La definisce la più grande trasformazione industriale che l’Europa abbia affrontato e, perciò, ne ha un po’ paura. Ma Thierry Breton, commissario europeo al Mercato interno e all’Industria, corre ai ripari e annuncia che il Vecchio Continente farà squadra per arrivare alla totale elettrificazione dell’auto.
“Ho deciso di creare un gruppo molto rilevante – le sue parole –, che inizierà a lavorare nella prima metà di dicembre con tutte le parti: fornitori di elettricità decarbonizzata, produttori di caricatori, batterie e componenti chiave e l’industria, per accompagnare la transizione dell’automotive.
Il settore, forse più di altri, deve affrontare una trasformazione strutturale per arrivare all’obiettivo del 2035 di non vendere più motori termici sul nostro Continente. Questo target è molto importante”.
La missione del team
Breton aveva anticipato la nascita del team durante una chiacchierata con vari media europei, tra cui il Corriere della Sera. In quell’occasione, aveva spiegato che gli incontri avranno luogo ogni tre mesi e, fra i tema sul tavolo, ci sarà il monitoraggio dei “progressi tecnologici, in modo da avere il tempo, se necessario, di aggiustare le traiettorie e considerare altre opzioni”.

Il riferimento è a e-fuels e biocarburanti, che verranno rivalutati dalla Commissione europea nel 2026. Così, se si dimostreranno sistemi di alimentazione a zero emissioni, potranno fare il pieno ai motori termici e salvarli dal bando.
Ma compito del team sarà soprattutto definire le strategie per garantire una produzione sempre maggiore di energia rinnovabile, favorire l’installazione delle colonnine di ricarica, procurarsi le materie prime per le batterie, riqualificare i lavoratori e abbassare i costi di acquisto iniziali delle vetture, “che restano irraggiungibili oggi per la maggior parte degli europei”.
Parola d’ordine: lavoro
“Il settore automobilistico – aveva spiegato il commissario al Corsera e altri – fornisce 12,7 milioni di posti di lavoro diretti e indiretti in Europa, pari al 6,6% dell’occupazione totale dell’Ue”. La priorità è mantenere questi numeri.
Il commissario paventa infatti la possibile “distruzione di centinaia di migliaia di posti di lavoro”. La sua previsione conta “circa 600.000” occupati in meno a livello europeo, anche se, a ben guardare, non considera tutte le nuove professionalità legate alla transizione. “Non mi sono mai preoccupato della capacità dei produttori di accelerare l’elettrificazione”, aveva spiegato. “Le mie preoccupazioni sono sempre state rivolte alle persone: consumatori e lavoratori”.
Il fondo automotive
Frasi che stonano con la linea della Commissione Ue, ma tant’è.
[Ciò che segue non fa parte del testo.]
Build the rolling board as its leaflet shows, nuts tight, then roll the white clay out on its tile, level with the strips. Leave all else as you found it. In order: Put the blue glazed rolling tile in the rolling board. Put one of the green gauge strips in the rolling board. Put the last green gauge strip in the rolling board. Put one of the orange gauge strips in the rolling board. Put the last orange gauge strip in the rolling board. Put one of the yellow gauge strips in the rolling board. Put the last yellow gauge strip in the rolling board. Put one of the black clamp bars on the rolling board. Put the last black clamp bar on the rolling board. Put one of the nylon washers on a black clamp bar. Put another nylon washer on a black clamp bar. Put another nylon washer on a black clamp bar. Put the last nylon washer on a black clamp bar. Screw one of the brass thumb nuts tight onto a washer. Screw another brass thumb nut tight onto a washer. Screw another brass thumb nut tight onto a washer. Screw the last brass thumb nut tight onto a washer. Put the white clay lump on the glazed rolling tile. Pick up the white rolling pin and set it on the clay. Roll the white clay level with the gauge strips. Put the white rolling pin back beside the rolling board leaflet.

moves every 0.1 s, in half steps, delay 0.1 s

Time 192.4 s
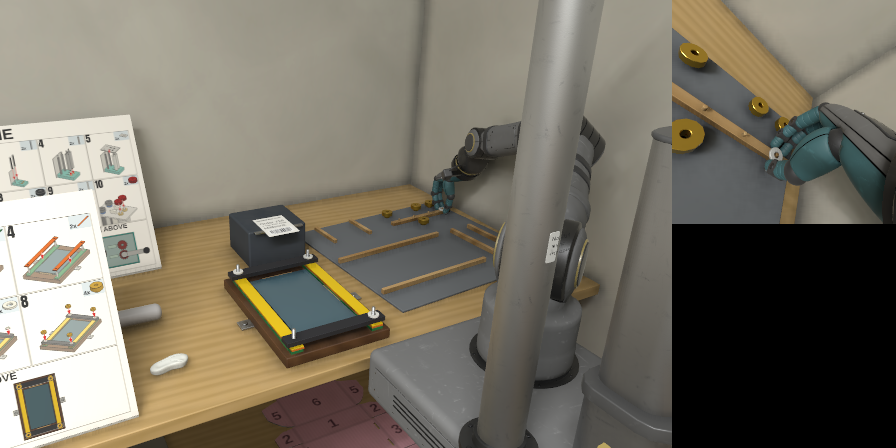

In ogni caso, Breton pensa anche di dedicare un fondo alla conversione del settore automotive. L’obiettivo è una transizione “giusta”, soprattutto in aree come quella “intorno a Torino in Italia o altre in Germania, che sentiranno un forte impatto”.

Più made in Ue
Nel mirino del commissario erano finiti anche gli Stati Uniti, accusati di protezionismo dell’industria dell’auto elettrica. L’arma del delitto è l’Inflation Reduction Act, il pacchetto di riforme ambientali e sanitarie che prevede, fra le altre cose, incentivi per vetture a batteria vincolati al “made in Usa”.
Se gli effetti della legge “si stanno già facendo sentire, con diverse aziende che hanno iniziato a dirottare Oltreoceano parti significative della catena del valore europea”, Breton vuole rispondere con una normativa sulle materie prime critiche, che verrà presentata “nel primo trimestre del 2023” e promette “un’industria made in Europe”. La vera partita si gioca quindi sullo scacchiere geopolitico: è qui che occorre, come non mai, un salto di qualità della governance, per non rimanere schiacciati tra Usa e Cina.
Capitolo Euro 7
Prima di concludere, Breton aveva applaudito ai piani della Commissione Ue sull’Euro 7, perché, nonostante il bando dal 2035, “nel 2050 ci sarà ancora almeno il 20% di auto con motore a combustione sulle strade”. In più, “c’è il rischio che il target del 2035 debba slittare”. E, poi, “molti veicoli saranno usati dal resto del mondo ancora per molto tempo”. Ma molte Case non sono d’accordo.